EDA Revolving Loan Program

Program Overview

The purpose of the Economic Development Administration’s (EDA) Revolving Loan Fund (RLF) is to create jobs and to stimulate small business growth by assisting businesses whose projects will improve the local economy  by creating or retaining jobs, increasing the tax base or promoting the general health, education, and welfare.  The Economic Development Administration provides funds to intermediaries such as local economic development agencies, local government or community not-for-profits.

The EDA Revolving Loan Fund helps businesses to obtain financing primarily for hard assets (land, building, and equipment with a useful life of ten years or more).  Under certain circumstances, the EDA RLF will finance working capital provided there is sufficient collateral to secure the loan.

Compared to other revolving loan funds, the EDA revolving loan program is one of the most difficult to qualify for.  First of all you will need a denial letter from at least one lending institution to show the borrower is unable to obtain the funding required.  Another drawback to this funding is the amount of money available.  Most EDA funds are only able to lend up to 33% of the total project cost and some can lend up to 50%.  A lending institution has to be involved in order to get EDA financing unlike the USDA IRP fund where several will fund a project without a lending institution.  The maximum loan amount is typically up to $150,000 but there are programs that will do more or less.  A job requirement is also typically tied to the amount of funding that is available as well.

Interest rates are set by the intermediary but are typically fixed between three and seven percent but are also seen both higher and lower and can be variable as well.

Repayment of these funds typically depends on the item being purchased but best case can be up to 20 years on real estate, 10 years on machinery and equipment and seven years for working capital but shorter terms are often seen and offered by intermediaries.

Collateral requirements will vary between intermediary but very are going to make a loan without some sort of security and will often require 100% or more collateralization.  Collateral requirements may be less than one for a USDA IRP loan as EDA revolving funds are a grant to the intermediary and do not have to be repaid.

How it works

The intermediary will have an application form that is evaluated by a loan review committee.  Expect to also include a business plan with three years of financial projections, personal financials and credit history along with the application.

A loan administrator will do an initial review and let you know if there is any additional information needed.  Once you have a complete application, a loan review committee will review and meet to discuss whether to fund, decline or if additional supporting information will be required.   Sometimes the loan review committee has to meet with the full board to get approval to make the loan.
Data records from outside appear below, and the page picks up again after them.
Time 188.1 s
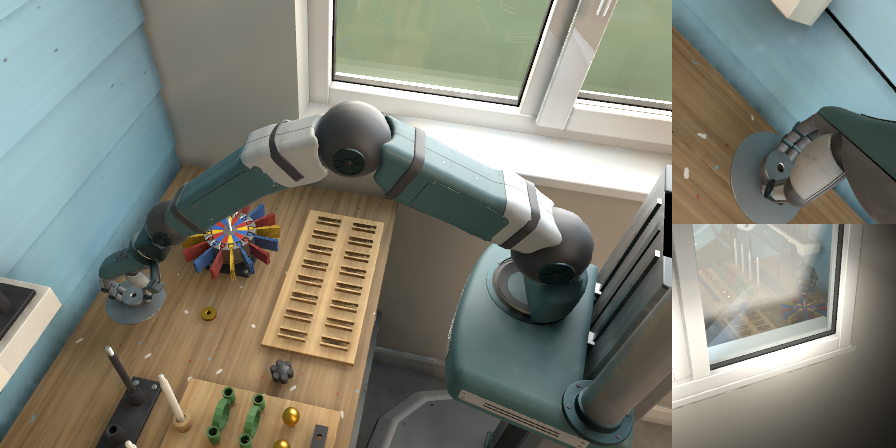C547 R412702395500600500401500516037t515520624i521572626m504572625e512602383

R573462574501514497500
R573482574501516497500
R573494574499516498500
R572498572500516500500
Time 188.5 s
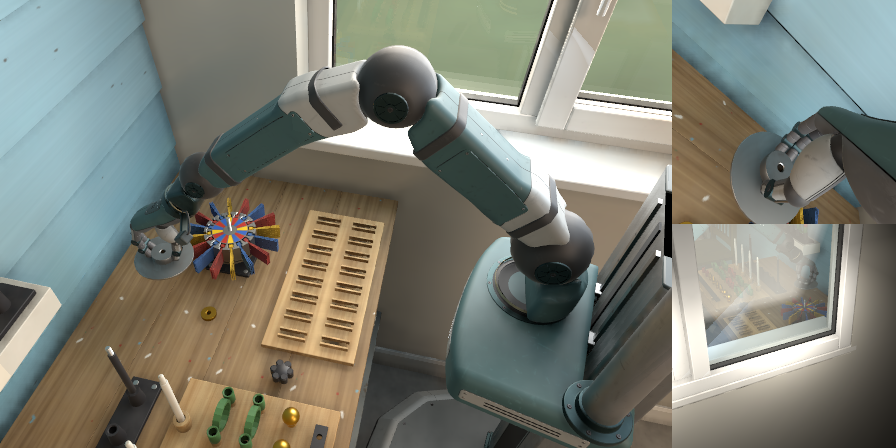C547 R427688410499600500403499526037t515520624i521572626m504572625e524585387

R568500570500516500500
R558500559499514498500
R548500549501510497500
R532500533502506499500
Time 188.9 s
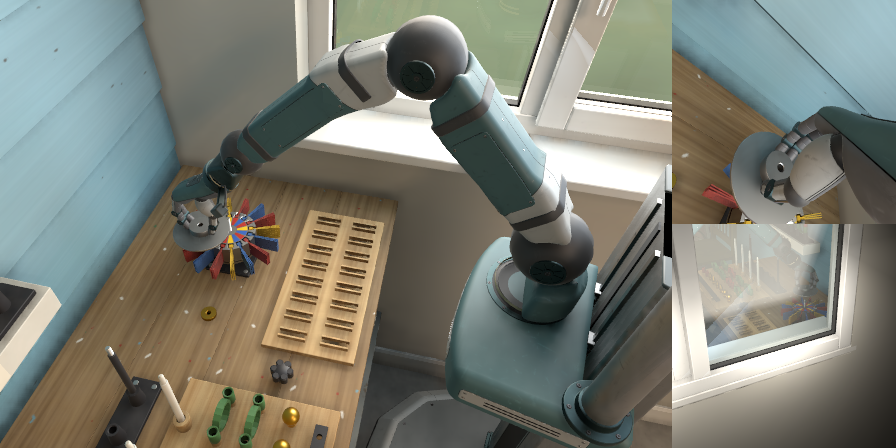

Once a loan is approved a lien will typically be required on the assets being purchased or a purchase money security interest (PMSI) which gives the intermediary title of the equipment until the loan is paid off.  Intermediaries may require receipts that the loan was spent on the items you requested in the application and some don’t.  In addition a personal guarantee for the repayment of the loan is pretty standard.
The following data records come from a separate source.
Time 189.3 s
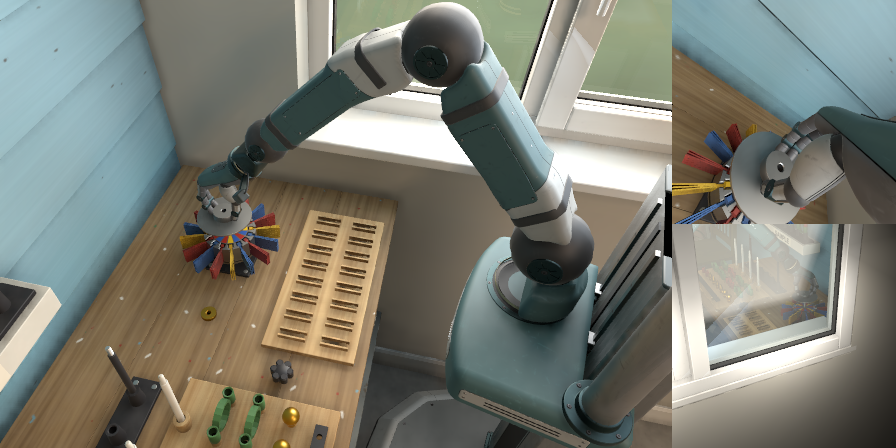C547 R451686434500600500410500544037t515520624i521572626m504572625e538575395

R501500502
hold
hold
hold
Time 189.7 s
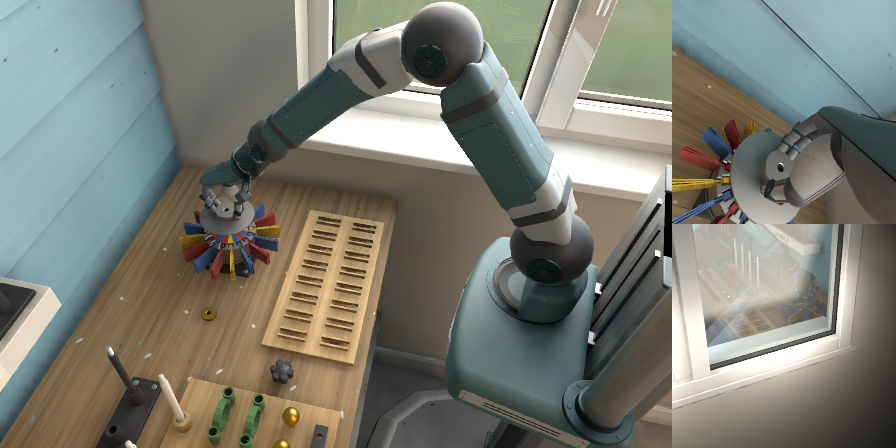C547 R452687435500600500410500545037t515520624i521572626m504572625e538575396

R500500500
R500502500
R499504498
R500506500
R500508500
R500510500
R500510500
The time frame from application to money disbursement averages between two and six months.  Many of the intermediaries are volunteer driven and only meet at most once a month.

Case Study

A manufacturing client that made exercise equipment had faced some hard times after the recession starting in 2008.  They weren’t fast enough to cut overhead as sales were falling and burned through their cash cushion until they met with us in 2012.
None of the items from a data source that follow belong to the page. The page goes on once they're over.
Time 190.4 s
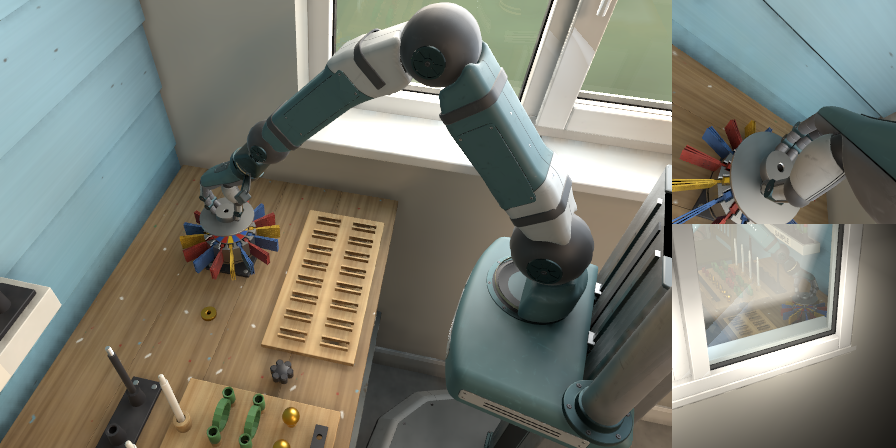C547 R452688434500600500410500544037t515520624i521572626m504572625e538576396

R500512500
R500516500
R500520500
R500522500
When the economy started to thaw for the client in 2012, customers had placed significant orders that could not be completely filled with the inventory on hand.  A partial fill was out of the question so inventory had to be ordered to capture these sales.  Since profits had been negative over the past few years the banks did not have confidence in making  a loan to the client which meant the possibility of losing sales and possibly going out of business.

The client had equity in a warehouse so a state backed loan fund was interested in loaning 50% of the funds for the project.  The EDA revolving loan fund was willing to loan the remaining 50%.  The client used the funds to purchase inventory and ended up having the highest sales in the last five years.

Total funding of this project was three months.

Why get a EDA revolving loan?

EDA loans are harder to qualify for than the USDA IRP loans so I will tend to recommend these in extreme situations or if another funding source is already available.  EDA loans will typically close faster than IRP loans due to a faster review process as EDA doesn’t have to concur.

Where to find a EDA revolving loan

Check with your local economic development agency, chamber of commerce or www.BusinessLoanFunds.com.